I’m publishing a transcript of my talk at Highload Conference in Moscow in Spring 2015. It is actually the first part out of four (yes, I got a big conference slot back then :))

Here’s how I came to the idea of giving this talk. I don’t like speaking about new features, especially about upcoming features. While people enjoy listening to such talks, I don’t like spoiling the opportunity by presenting a feature before it’s ready. But people are also curious to learn how things work. So, this talk is about how it all works – or should work, from my perspective, – in a modern database management system (DBMS).

I’ll try to walk you through the entire implementation scale, from the macrolevel down to the microlevel, first dropping macroproblems to win ourselves some space and have design freedom in the middle and at the microlevels.

The macrolevel stands for the high-level design of a database. Is there any practical sense in coming up with a new DBMS implementation today? What’s the point of re-inventing the wheel, shouldn’t we rather use an existing open-source system and be happy with its performance, or tune and patch it, like Alibaba AliSQL or Facebook RocksDB? Indeed, something has to justify the cost of creating a new database from scratch.

After we establish some basic architecture principles, we’ll dig deeper and discuss engineering aspects. To process transactions, databases may use different sets of algorithms, like multiversion concurrency control or locking, but the performance also depends on how efficiently a preferred algorithm is implemented (in other words, how good you are at software engineering). While the right choice of an algorithm may boost the performance dozens of times, an optimal implementation may double or triple it, which also counts: when your product goes into production, you feel happy that a simpler solution doesn’t beat it hands down, because your database, despite having millions of features, is not paying an unreasonably high price for these features.

Part 2 of this talk is about high-level engineering principles. Here, I discuss how we work with the operating system and implement inter-thread communication. It lays the necessary groundwork for parts 3 and 4 by moving the problems of concurrency and system programming out of the way.

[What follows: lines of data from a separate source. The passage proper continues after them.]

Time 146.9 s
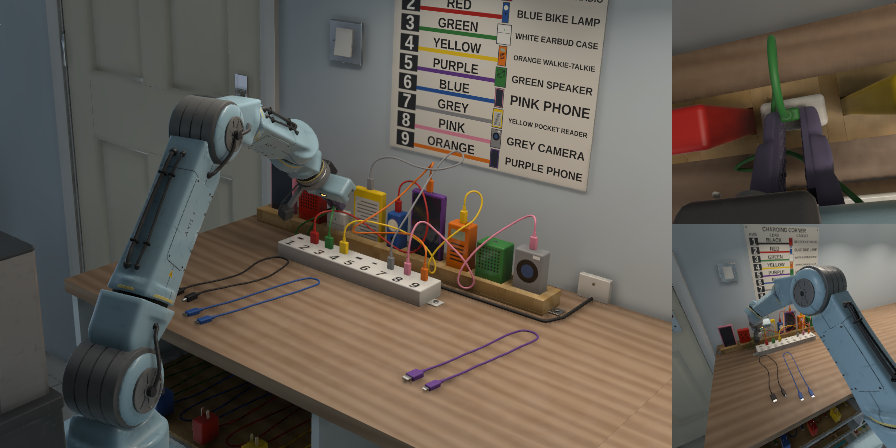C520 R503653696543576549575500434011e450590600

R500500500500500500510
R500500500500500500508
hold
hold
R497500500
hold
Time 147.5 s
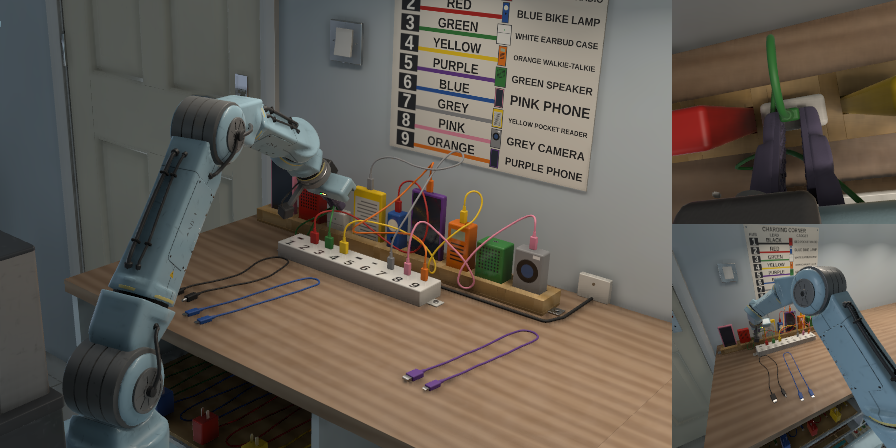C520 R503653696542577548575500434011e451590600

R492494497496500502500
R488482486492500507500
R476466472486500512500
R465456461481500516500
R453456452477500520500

Parts 3 and 4 are the most technically advanced ones. Here, I’ll try to give a high-level overview of our home-made algorithms and data structures which would allow us to store and process data as fast and efficiently as possible.

So I’d like to begin the first part by asking the question:

Is there now, in year 2015, a window of opportunity for a new database management system?

Problem statement - ACID

Let me remind you the basic requirements defining the playing field. We should comply with the ACID principles. In my opinion, any database that thinks it can ignore ACID deserves no serious consideration. Sooner or later you’d throw it away as it becomes obvious that losing the entrusted data is no good, and consistency is not a scholastic demand, but essential part of being developer-friendly and actually caring about the data.

But ACID is an academic acronym, and while it conveys a mine of meaning even on a small slide like this, for a new database project, it’s necessary to understand and define all the nuances and distill the properties still meaningful and important today.

For example, when talking about DURABILITY, I usually explain it through the example of a nuclear war. Is your database DURABLE in case of a nuclear attack? Database durability is usually defined as durable on a non-volatile device, such as hard disk drive. But from a user’s point of view, it has to be defined in terms of sustained failures, be it a hard disk drive failure, computer, entire site or network. Causes and considerations for failure tolerance from the 70’s and 80’s are less relevant in the age of Internet: while in the 80’s most DBMS systems would sync the transaction log at commit to ensure disk durability and regard this sufficiently fail-safe, nowadays most Internet deployments avoid write-ahead log synchronization, but insist on replication, be it synchronous or eventually consistent. This observation goes a long way when it comes to designing a transaction and log managers: advantages of investing into a sophisticated algorithm for local transaction control, such as ARIES, grow dim if a good throughput of multi-master is more significant for users.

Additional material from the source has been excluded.